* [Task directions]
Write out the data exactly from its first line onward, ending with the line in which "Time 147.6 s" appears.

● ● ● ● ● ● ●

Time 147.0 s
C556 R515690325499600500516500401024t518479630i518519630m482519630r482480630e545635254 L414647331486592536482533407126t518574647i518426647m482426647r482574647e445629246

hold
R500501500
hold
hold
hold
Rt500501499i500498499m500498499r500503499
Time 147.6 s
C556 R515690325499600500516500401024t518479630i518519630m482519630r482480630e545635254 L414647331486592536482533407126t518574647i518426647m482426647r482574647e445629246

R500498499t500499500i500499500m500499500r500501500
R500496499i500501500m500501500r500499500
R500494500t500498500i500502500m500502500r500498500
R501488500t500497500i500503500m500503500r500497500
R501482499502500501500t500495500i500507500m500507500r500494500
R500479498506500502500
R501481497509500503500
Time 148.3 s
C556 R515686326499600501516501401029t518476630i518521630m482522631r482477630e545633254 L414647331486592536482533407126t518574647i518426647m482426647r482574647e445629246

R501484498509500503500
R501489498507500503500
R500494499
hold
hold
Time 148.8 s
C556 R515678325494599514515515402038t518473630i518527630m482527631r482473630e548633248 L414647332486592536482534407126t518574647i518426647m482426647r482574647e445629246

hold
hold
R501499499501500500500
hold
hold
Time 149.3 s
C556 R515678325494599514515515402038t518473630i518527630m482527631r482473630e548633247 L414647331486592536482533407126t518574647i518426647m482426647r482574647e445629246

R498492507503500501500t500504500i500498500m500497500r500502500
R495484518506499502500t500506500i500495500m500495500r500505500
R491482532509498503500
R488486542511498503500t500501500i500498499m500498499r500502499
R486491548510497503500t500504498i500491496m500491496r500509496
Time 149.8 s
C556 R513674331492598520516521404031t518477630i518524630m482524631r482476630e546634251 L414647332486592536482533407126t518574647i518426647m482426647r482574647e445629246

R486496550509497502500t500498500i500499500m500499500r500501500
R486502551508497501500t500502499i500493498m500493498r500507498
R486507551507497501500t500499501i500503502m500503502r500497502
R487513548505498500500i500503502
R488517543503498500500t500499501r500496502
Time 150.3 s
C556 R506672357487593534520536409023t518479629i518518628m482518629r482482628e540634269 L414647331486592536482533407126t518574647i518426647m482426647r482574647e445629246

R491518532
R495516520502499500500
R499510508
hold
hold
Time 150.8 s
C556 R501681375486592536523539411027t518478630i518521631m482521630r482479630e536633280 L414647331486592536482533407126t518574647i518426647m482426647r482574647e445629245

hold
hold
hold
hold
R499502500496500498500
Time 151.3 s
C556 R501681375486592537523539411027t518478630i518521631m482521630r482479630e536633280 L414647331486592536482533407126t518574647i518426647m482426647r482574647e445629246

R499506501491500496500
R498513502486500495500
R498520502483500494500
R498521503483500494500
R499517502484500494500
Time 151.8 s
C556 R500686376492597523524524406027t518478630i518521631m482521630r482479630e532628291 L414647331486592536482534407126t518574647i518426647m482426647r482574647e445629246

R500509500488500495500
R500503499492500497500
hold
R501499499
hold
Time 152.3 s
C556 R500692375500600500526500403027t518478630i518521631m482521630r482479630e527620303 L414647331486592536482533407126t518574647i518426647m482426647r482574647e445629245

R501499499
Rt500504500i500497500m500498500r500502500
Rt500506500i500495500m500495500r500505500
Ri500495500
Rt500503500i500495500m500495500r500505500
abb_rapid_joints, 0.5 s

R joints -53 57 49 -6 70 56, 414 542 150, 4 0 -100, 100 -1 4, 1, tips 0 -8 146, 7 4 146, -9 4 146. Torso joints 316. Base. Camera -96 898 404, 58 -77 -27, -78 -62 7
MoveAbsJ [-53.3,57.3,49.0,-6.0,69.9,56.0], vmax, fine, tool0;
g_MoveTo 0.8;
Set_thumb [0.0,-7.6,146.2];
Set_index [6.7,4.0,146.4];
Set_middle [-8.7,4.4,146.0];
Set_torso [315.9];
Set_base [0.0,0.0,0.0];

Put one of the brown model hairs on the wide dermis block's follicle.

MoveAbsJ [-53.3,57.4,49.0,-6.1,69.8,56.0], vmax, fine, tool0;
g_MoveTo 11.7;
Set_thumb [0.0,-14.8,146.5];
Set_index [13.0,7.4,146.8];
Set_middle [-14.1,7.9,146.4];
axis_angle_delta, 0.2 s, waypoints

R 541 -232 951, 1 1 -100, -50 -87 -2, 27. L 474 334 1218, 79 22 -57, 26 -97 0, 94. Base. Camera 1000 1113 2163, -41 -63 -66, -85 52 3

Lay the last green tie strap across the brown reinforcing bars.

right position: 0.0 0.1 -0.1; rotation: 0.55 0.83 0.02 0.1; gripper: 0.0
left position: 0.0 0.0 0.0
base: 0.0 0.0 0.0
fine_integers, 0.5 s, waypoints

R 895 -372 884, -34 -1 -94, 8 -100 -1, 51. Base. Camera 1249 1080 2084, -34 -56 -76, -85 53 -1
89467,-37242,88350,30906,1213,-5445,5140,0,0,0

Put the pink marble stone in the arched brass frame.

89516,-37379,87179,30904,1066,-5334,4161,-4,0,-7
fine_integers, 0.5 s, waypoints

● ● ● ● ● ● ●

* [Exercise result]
Time 147.0 s
C556 R515690325499600500516500401024t518479630i518519630m482519630r482480630e545635254 L414647331486592536482533407126t518574647i518426647m482426647r482574647e445629246

hold
R500501500
hold
hold
hold
Rt500501499i500498499m500498499r500503499
Time 147.6 s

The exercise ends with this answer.